Waste energy from power stations to heat homes

Waste heat from power stations and large industry could be used to heat family homes according to a team of scientists investigating the possibilities behind the scheme.

The Energy Technologies Institute announced today (November 29) it would carry out a six month £140,000 project to look at storing large quantities of waste power station heat underground for use later in homes and offices.

Heat is the biggest drain of energy in the UK, accounting for 44% of all the country’s power use creating a total heat use of about 800TWh a year, about the same as the total amount released by all power generation and industrial processes as waste.

Currently 84% of British homes are heated by gas, but it’s unlikely the UK will be able to meet its commitment to reduce CO2 emissions by 80% by 2050 if it continues to burn natural gas in individual homes and buildings.

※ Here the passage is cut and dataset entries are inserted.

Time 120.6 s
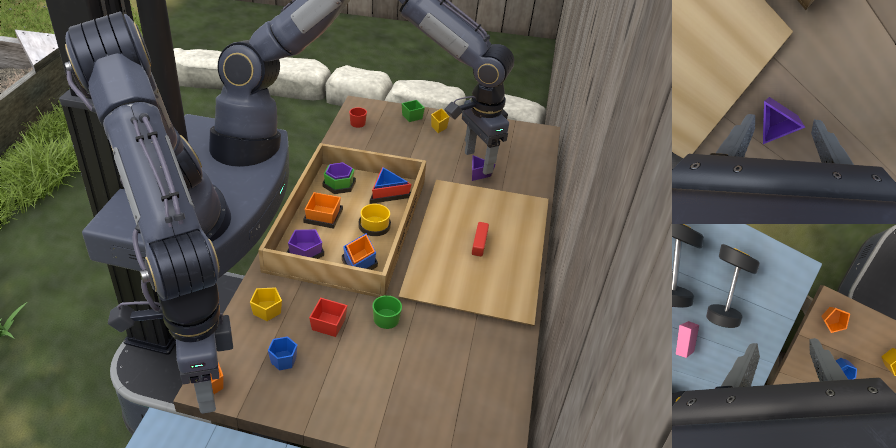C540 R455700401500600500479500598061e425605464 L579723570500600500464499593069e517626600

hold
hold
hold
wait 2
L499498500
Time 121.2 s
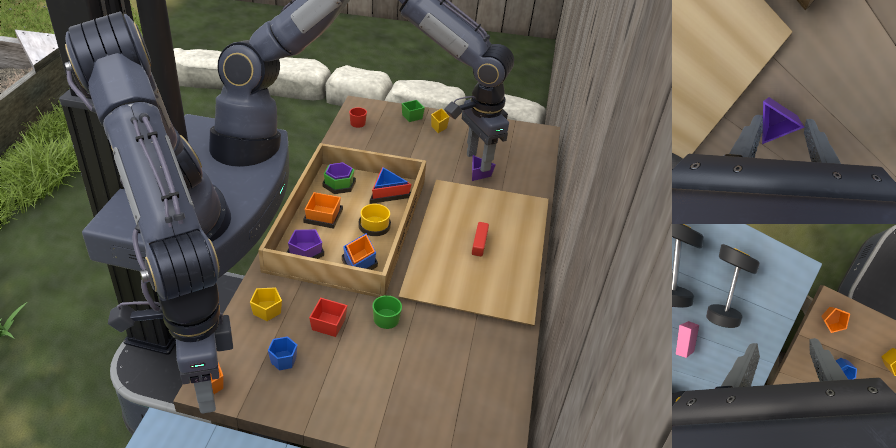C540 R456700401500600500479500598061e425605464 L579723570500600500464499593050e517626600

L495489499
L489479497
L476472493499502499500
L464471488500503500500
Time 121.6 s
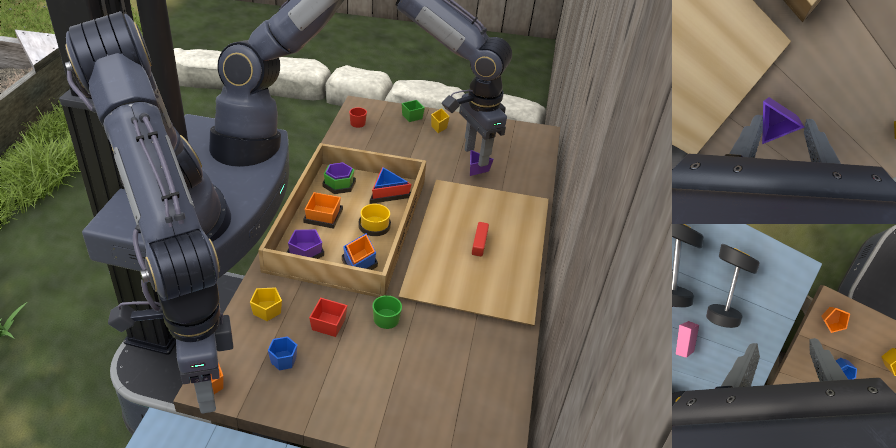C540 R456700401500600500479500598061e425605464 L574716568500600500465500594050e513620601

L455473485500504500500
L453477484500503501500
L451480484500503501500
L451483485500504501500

The study, which is due to finish next summer, will investigate the cost effectiveness and practicalities of storing large quantities of heat for long periods to meet a ‘significant proportion’ of the UK’s winter demand.

ETI chief executive, Dr David Clarke, said: “Capturing even 10% of this waste heat would have a significant impact on the UK’s total carbon emissions and security of supply, helping reduce our need for large quantities of imported fuels in the winter months when prices are highest.

“Most industrial processes, especially electricity generation, produce large quantities of heat which is usually emitted as waste to our rivers, sea and air.

“One of the main obstacles for making use of this waste heat is that it is not available at the same time and place as the demand.

“However it is technically possible to store very large quantities of heat energy below ground in geological structures such as saline aquifers or disused mines.

“The heat could even be accumulated through the summer to be used during the winter.”

The ETI project will be led by consultants Buro Happold and will be supported by Cambridge University, the British Geological Survey and IF Technology Group.